Comment la victime a-t-elle été tuée ?

Les circonstances exactes de la mort de Georges Meichler restent floues, faute de corps et de traces. Plusieurs versions ont été avancées par les accusés. Initialement, ils ont évoqué une mauvaise chute lors d'une rixe. Puis, lors des auditions, une autre version est apparue : la victime aurait été séquestrée, ligotée, frappée pour obtenir les codes de sa carte bancaire, et bâillonnée. Elle serait restée une nuit dans cette position avant de décéder. Loup Benarkia aurait constaté un "truc noir" dans la bouche de la victime, entouré de scotch.

Quel est le mobile ?

Le mobile du crime est également une zone d'ombre. Plusieurs hypothèses ont été évoquées : une dispute sur les mœurs libertines du couple, une accusation de pédophilie sur une nièce de Schneider (démentie par la suite), ou un mobile crapuleux. Ce dernier semble le plus crédible. Schneider, en grandes difficultés financières et empêtré dans des addictions, aurait déclaré : "Soit on commettait un délit, soit on se retrouvait à la rue." Il savait que la victime possédait des biens et aurait cherché à lui soutirer ses codes de carte bleue et ses numéraires.

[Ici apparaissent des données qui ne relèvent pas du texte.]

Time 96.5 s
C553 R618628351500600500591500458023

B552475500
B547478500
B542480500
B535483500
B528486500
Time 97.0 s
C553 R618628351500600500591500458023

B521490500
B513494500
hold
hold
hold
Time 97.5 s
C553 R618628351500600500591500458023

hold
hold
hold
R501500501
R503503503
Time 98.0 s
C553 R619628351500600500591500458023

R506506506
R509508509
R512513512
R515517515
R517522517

Pourquoi avoir découpé et brûlé le corps ?

Philippe Schneider a expliqué avoir rapidement décidé de faire disparaître le corps. Il a transporté la dépouille dans un "big bag" jusqu'à un local appartenant à Benarkia à Coupiac, où il a procédé au dépeçage pendant une journée, tandis que ses complices surveillaient les alentours. Il a ensuite brûlé de nombreuses parties du corps dans une cheminée chez la victime, et cuisiné d'autres parties avec des légumes pour masquer l'odeur. Un feu de camp a également été allumé dans un champ pour brûler d'autres restes. Ancien boucher, Schneider a comparé son geste à "traiter un agneau".

Le procès se déroule devant la cour d'assises de l'Aveyron, présidée par Charles Pinarel. Les jurés devront démêler les versions contradictoires et rendre leur verdict en fin de semaine.